Begitu pindah ke koota besar, keberadaan layangan makin sedikit, bahkan bisa dibilang nihil. Padahal layang-layang selalu membawa kita bernostalgia pada kenangan-kenangan manis di masa kecil.

Baca juga:
Di Museum Ini Kamu Bisa Berfoto dengan Banyak Tokoh Nasional dan Dunia
Mau Belajar Membatik yang Murah? Ya di Sini Tempatnya

Walau tak bisa lagi bermain layangan, namun justru kita bisa belajar langsung membuat mainan ini. Tidak perlu jauh-jauh ke luar kota lantaran tempat belajarnya ada di bilangan Jakarta Selatan, tepatnya di Museum Layang-Layang

Museum yang berlokasi Jalan Haji Kamang no. 38, Pondok Labu, Jakarta Selatan ini telah lebih dari 10 tahun membuka kelas untuk belajar membuat layangan.

Hingga saat ini yang menjadi peserta kelas pembuatan layangan memang didominasi oleh anak-anak. Padahal, pihak pengelola museum sendiri bersedia memberikan materi pembuatan layangan untuk dewasa.

Materi di kelas dibagi menjadi dua. Untuk peserta balita dan siswa TK, layangan yang dibuat berbahan kertas sederhana. Pengelola sudah memberikan pola layangan di kertas itu, sehingga peserta tinggal memberi lem dan memasang tali.

Layang-layang di kelas untuk para balita ini tidak menggunakan bilah kayu. Tujuannya, mereka mengenal konsep layangan secara umum.

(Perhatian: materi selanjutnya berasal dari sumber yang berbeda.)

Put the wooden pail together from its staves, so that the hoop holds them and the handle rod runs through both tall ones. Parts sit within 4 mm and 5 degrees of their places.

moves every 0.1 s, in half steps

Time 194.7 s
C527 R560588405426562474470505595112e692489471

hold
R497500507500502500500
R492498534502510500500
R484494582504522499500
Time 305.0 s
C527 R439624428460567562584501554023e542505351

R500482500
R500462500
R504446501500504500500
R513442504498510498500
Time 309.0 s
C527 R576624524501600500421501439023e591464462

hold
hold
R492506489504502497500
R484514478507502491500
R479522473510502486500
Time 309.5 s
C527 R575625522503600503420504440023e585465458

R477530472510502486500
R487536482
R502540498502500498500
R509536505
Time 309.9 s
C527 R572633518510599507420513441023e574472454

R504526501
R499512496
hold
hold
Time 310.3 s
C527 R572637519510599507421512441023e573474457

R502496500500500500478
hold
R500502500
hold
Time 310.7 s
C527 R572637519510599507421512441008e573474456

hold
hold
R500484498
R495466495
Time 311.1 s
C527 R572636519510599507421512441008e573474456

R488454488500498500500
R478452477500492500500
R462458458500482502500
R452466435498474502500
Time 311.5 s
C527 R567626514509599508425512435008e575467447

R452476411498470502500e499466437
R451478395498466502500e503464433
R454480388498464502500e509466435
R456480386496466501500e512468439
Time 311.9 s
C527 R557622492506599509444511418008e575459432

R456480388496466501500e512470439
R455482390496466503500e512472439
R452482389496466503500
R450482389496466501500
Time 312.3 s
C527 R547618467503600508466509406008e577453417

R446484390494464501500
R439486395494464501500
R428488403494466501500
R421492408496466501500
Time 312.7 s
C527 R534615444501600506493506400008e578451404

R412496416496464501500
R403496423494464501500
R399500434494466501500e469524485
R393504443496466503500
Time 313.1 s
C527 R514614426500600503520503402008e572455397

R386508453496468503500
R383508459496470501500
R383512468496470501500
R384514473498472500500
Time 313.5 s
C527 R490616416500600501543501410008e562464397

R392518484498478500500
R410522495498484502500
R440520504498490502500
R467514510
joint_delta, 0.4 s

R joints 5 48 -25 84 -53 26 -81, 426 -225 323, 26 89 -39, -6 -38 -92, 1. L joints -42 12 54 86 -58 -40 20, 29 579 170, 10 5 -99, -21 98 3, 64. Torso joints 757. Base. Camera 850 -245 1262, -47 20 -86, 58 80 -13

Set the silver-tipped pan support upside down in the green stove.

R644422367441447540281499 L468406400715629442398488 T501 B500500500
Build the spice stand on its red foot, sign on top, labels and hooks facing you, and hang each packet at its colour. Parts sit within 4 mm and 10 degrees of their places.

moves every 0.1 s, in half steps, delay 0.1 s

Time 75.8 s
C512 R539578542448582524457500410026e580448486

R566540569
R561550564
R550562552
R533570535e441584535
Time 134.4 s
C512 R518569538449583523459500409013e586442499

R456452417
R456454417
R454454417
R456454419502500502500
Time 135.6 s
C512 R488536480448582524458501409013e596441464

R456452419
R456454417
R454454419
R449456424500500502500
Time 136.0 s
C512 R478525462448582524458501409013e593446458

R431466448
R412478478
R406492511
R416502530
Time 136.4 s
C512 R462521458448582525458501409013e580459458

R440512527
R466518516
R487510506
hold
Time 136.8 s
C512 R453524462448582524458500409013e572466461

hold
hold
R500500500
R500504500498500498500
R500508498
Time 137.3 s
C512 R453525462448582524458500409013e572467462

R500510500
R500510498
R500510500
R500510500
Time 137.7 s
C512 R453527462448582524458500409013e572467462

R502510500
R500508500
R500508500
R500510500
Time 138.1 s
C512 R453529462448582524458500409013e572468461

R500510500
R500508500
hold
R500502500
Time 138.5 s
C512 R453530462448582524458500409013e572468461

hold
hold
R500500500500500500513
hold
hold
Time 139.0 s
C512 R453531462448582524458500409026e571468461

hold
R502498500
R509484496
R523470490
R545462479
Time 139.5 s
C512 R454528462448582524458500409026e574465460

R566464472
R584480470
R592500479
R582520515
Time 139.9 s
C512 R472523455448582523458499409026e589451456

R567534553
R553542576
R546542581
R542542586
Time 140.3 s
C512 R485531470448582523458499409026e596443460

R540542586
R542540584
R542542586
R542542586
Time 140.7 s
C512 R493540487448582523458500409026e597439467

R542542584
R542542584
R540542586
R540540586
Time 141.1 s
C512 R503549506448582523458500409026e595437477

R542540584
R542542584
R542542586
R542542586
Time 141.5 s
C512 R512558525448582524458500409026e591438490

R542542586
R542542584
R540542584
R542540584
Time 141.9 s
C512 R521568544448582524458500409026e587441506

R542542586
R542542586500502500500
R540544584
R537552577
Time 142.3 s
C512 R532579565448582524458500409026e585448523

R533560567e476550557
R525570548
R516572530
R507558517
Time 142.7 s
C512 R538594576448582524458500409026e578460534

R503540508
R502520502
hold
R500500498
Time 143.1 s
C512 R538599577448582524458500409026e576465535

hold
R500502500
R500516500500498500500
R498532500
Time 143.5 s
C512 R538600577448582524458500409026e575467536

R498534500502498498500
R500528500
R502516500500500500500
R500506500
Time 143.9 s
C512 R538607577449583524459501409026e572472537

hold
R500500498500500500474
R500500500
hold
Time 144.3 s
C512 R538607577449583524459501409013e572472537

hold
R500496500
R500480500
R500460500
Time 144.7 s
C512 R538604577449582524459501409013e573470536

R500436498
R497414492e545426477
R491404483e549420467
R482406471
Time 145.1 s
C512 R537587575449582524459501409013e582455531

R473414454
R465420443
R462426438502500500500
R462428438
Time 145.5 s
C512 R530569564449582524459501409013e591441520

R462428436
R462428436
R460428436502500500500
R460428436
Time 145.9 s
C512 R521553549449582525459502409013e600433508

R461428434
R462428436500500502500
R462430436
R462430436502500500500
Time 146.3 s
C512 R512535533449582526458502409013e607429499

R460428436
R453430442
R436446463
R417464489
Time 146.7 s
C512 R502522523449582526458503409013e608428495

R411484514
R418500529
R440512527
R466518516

Sedangkan untuk peserta yang lebih dewasa, tantangannya lebih kompleks. Mereka diajarkan untuk membuat pola, memotong bilah kayu yang menjadi kerangka layangan. Tidak hanya itu, peserta juga harus menimbang berat kayu dengan benang hingga benar-benar presisi sebelum dirangkai menjadi layangan.

Tantangan tidak berhenti di situ saja. Peserta harus menghias karya mereka agar terlihat lebih menarik. Terakhir, layangan yang mereka buat harus mereka terbangkan sendiri.

Terasa sulit untuk menyelesaikan tantangan ini? Tidak perlu khawatir, sebab pengelola Museum Layang-Layang menyediakan mentor yang akan membimbing tiap peserta di tiap langkah pembuatan layangan.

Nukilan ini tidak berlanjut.